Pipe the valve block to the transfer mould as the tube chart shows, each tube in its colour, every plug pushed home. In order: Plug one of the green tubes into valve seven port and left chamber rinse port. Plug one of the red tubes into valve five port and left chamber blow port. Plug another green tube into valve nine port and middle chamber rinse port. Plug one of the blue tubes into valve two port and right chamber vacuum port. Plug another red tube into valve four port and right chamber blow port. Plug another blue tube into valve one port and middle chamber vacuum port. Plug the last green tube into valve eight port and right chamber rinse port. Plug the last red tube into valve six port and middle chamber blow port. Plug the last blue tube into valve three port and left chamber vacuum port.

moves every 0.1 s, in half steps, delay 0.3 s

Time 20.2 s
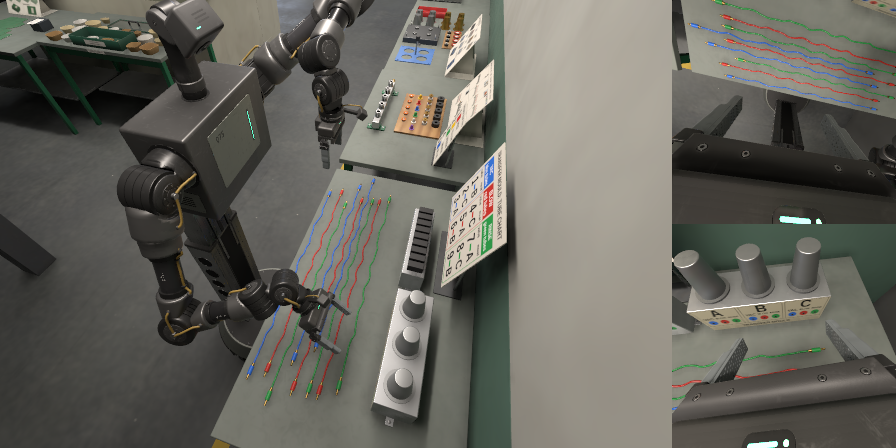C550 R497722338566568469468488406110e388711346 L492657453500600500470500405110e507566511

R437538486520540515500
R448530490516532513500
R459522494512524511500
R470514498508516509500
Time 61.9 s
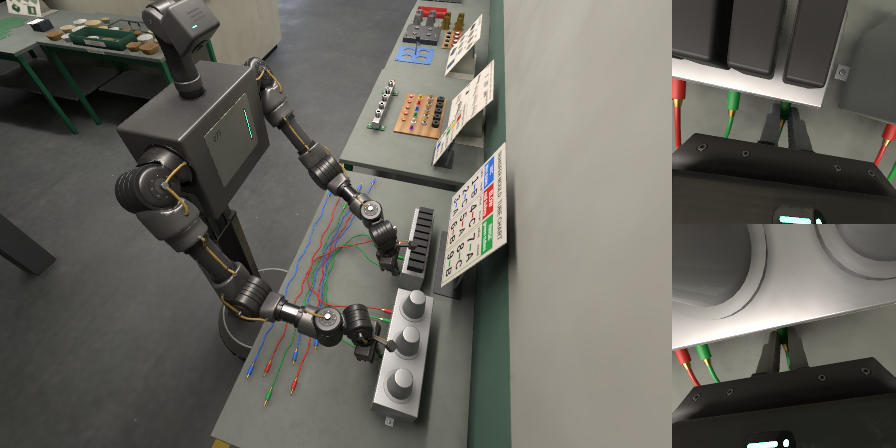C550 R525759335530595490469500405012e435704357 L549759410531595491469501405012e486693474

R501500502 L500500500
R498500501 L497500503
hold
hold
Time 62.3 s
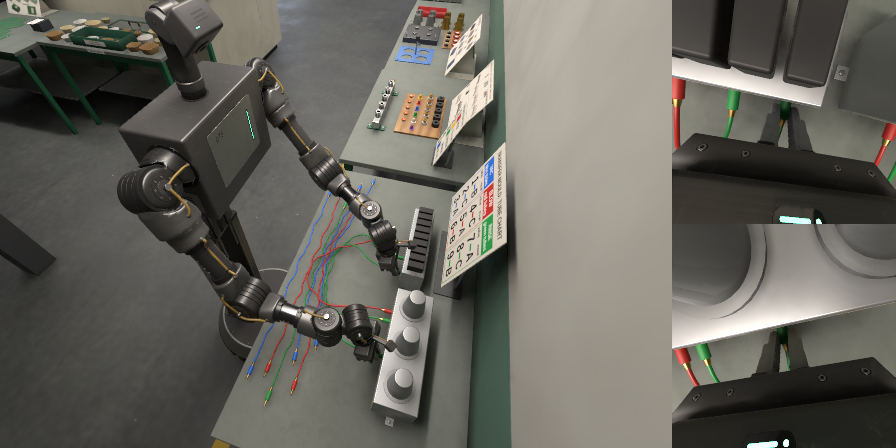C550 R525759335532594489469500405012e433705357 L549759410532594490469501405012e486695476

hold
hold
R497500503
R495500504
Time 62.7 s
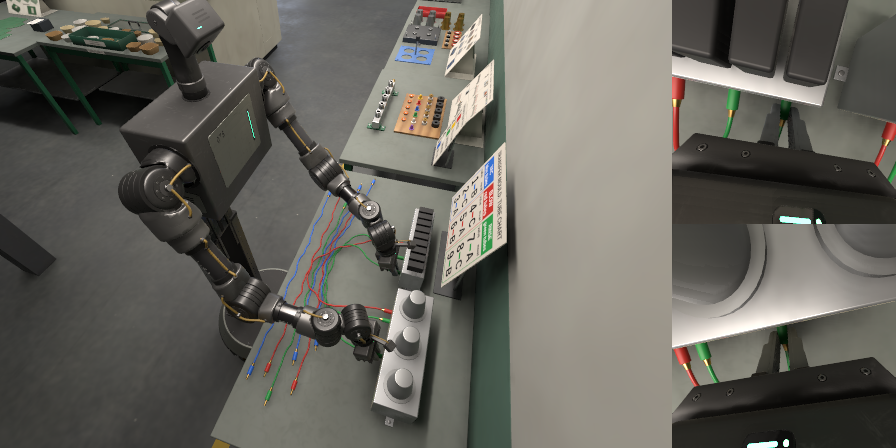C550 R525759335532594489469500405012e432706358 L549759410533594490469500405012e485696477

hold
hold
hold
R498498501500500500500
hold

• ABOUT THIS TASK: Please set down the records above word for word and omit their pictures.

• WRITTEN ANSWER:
Pipe the valve block to the transfer mould as the tube chart shows, each tube in its colour, every plug pushed home. In order: Plug one of the green tubes into valve seven port and left chamber rinse port. Plug one of the red tubes into valve five port and left chamber blow port. Plug another green tube into valve nine port and middle chamber rinse port. Plug one of the blue tubes into valve two port and right chamber vacuum port. Plug another red tube into valve four port and right chamber blow port. Plug another blue tube into valve one port and middle chamber vacuum port. Plug the last green tube into valve eight port and right chamber rinse port. Plug the last red tube into valve six port and middle chamber blow port. Plug the last blue tube into valve three port and left chamber vacuum port.

moves every 0.1 s, in half steps, delay 0.3 s

Time 20.2 s
C550 R497722338566568469468488406110e388711346 L492657453500600500470500405110e507566511

R437538486520540515500
R448530490516532513500
R459522494512524511500
R470514498508516509500
Time 61.9 s
C550 R525759335530595490469500405012e435704357 L549759410531595491469501405012e486693474

R501500502 L500500500
R498500501 L497500503
hold
hold
Time 62.3 s
C550 R525759335532594489469500405012e433705357 L549759410532594490469501405012e486695476

hold
hold
R497500503
R495500504
Time 62.7 s
C550 R525759335532594489469500405012e432706358 L549759410533594490469500405012e485696477

hold
hold
hold
R498498501500500500500
hold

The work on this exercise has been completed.